De que trata sua pesquisa atual na universidade?   
Estamos trabalhando basicamente em relação às noções de arquivo, an-arquivo e contra-arquivo. Nos interessa rastrear, nos arquivos que constituem nosso campo metodológico, as linhas de força que fazem com que digamos o que dizemos e vejamos o que vemos. 

A autoficção é uma tendência forte na literatura atual. Há um confronto entre a literatura de autoficção e a literatura de imaginação?
Debate nenhum, creio. O “eu” é o mais imaginário dos conceitos. 

Como foi organizar os papéis de Rodolfo Walsh? Descobertas?  
Reconstruí dois contos inconclusos (“Adiós a La Habana” e “Ese hombre”), mas o trabalho foi sobretudo de organização. Sempre esperamos que apareçam mais coisas. Em tempos de conspiração e capitalismo selvagem, é necessário recordar sempre Rodolfo Walsh, é necessário recordar sempre a ideia de verdade e emancipação.
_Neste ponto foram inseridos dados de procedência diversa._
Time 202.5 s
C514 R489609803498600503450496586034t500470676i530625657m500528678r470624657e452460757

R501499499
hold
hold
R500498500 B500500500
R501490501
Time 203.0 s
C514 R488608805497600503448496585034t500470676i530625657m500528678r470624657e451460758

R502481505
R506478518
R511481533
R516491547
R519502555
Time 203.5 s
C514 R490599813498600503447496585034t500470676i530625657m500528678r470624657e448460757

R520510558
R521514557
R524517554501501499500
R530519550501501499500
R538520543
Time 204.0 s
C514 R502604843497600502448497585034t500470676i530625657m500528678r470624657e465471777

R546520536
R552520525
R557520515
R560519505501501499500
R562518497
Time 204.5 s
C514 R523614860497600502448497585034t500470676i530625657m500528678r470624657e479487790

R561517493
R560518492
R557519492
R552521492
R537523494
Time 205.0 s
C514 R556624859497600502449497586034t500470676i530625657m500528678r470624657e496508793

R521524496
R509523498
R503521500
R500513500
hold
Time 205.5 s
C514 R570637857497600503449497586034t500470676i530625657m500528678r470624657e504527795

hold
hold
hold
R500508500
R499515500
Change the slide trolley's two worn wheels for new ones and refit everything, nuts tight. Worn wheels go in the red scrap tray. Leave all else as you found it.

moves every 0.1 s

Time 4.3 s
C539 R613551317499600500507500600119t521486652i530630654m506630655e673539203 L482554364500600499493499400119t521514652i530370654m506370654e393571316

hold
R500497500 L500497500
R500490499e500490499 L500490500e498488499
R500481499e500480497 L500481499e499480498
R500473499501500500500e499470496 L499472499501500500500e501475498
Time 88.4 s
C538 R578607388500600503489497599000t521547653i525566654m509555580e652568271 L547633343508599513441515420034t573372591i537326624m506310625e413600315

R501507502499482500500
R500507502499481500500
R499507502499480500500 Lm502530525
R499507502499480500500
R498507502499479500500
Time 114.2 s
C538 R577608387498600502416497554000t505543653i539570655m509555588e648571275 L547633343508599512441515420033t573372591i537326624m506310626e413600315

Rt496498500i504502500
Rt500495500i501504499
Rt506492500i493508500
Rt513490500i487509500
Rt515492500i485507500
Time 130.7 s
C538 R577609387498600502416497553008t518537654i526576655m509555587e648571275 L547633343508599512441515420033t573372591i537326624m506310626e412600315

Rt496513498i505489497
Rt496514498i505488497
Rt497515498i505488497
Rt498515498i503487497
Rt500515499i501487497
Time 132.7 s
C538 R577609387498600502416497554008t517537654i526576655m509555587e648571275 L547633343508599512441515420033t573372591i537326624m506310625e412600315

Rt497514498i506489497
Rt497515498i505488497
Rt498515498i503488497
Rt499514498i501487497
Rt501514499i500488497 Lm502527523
Poderia falar um pouco mais do seu Colectivo Quri Kancha?
Ah... é um coletivo que integro junto com Sebastián Freire (fotógrafo) e Albertina Carri (artista de imagem e performance). Nos interessa, como coletivo, investigar as articulações entre corpo e arquivo. Os dispositivos que nos disciplinam, mas também as avenidas da emancipação. Até agora, a primeira apresentação que fizemos foi Archivos del Goce, del Amor y del Deseo (O el incendio de los lugares comunes). Enfim: o pensamento pode aparecer por qualquer parte, e a escrita também.

Que está escrevendo agora?  
Dois romances, ou um. Enfim: algo sem notas de rodapé... Não me coloco prazos para terminar. Deixo que as coisas avancem segundo seu ritmo próprio. Me custa encontrar o momento da coagulação justa dos prazos e das ideias porque não tenho muito tempo... ou vivo o tempo de uma forma desordenada.